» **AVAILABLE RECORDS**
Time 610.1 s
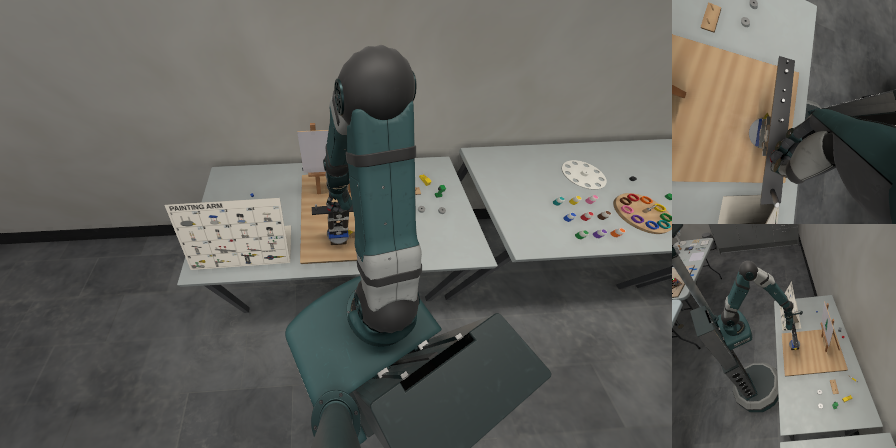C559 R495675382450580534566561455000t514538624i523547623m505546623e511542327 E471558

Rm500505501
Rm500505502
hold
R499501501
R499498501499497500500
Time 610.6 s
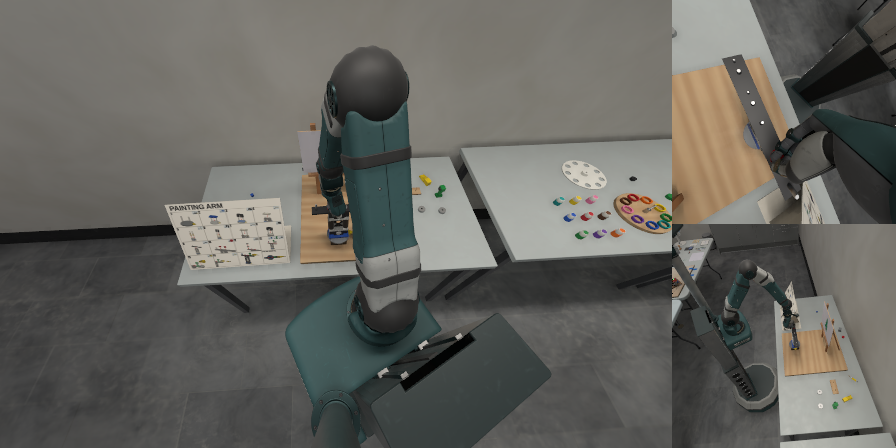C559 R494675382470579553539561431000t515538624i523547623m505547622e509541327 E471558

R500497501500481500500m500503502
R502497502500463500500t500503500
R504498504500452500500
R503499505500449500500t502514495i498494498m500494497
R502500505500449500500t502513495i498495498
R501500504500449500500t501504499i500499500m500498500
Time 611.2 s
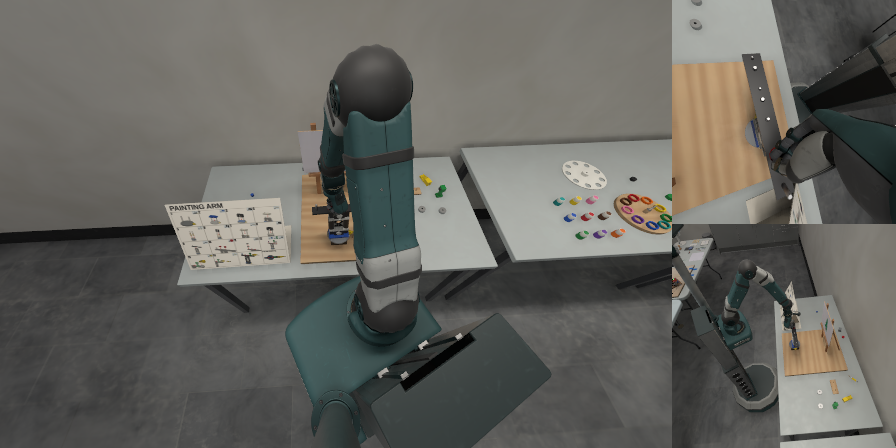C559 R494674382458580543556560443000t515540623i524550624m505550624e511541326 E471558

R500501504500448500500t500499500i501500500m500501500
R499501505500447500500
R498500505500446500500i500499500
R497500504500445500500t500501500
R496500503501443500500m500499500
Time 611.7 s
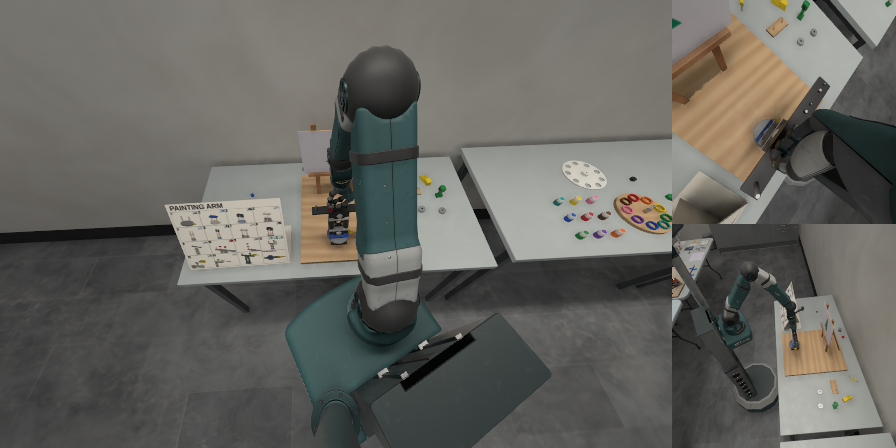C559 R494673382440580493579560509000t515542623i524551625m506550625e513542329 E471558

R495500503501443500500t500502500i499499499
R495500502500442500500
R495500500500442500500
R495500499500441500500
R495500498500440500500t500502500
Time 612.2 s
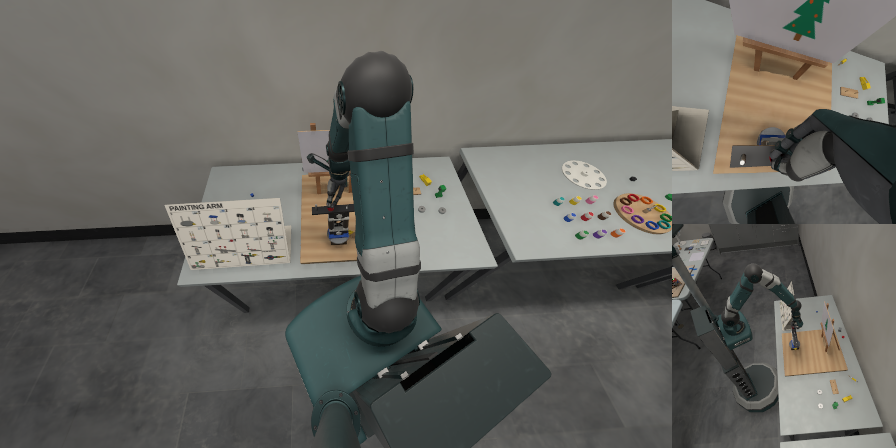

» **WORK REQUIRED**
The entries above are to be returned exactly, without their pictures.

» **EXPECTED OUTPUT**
Time 610.1 s
C559 R495675382450580534566561455000t514538624i523547623m505546623e511542327 E471558

Rm500505501
Rm500505502
hold
R499501501
R499498501499497500500
Time 610.6 s
C559 R494675382470579553539561431000t515538624i523547623m505547622e509541327 E471558

R500497501500481500500m500503502
R502497502500463500500t500503500
R504498504500452500500
R503499505500449500500t502514495i498494498m500494497
R502500505500449500500t502513495i498495498
R501500504500449500500t501504499i500499500m500498500
Time 611.2 s
C559 R494674382458580543556560443000t515540623i524550624m505550624e511541326 E471558

R500501504500448500500t500499500i501500500m500501500
R499501505500447500500
R498500505500446500500i500499500
R497500504500445500500t500501500
R496500503501443500500m500499500
Time 611.7 s
C559 R494673382440580493579560509000t515542623i524551625m506550625e513542329 E471558

R495500503501443500500t500502500i499499499
R495500502500442500500
R495500500500442500500
R495500499500441500500
R495500498500440500500t500502500
Time 612.2 s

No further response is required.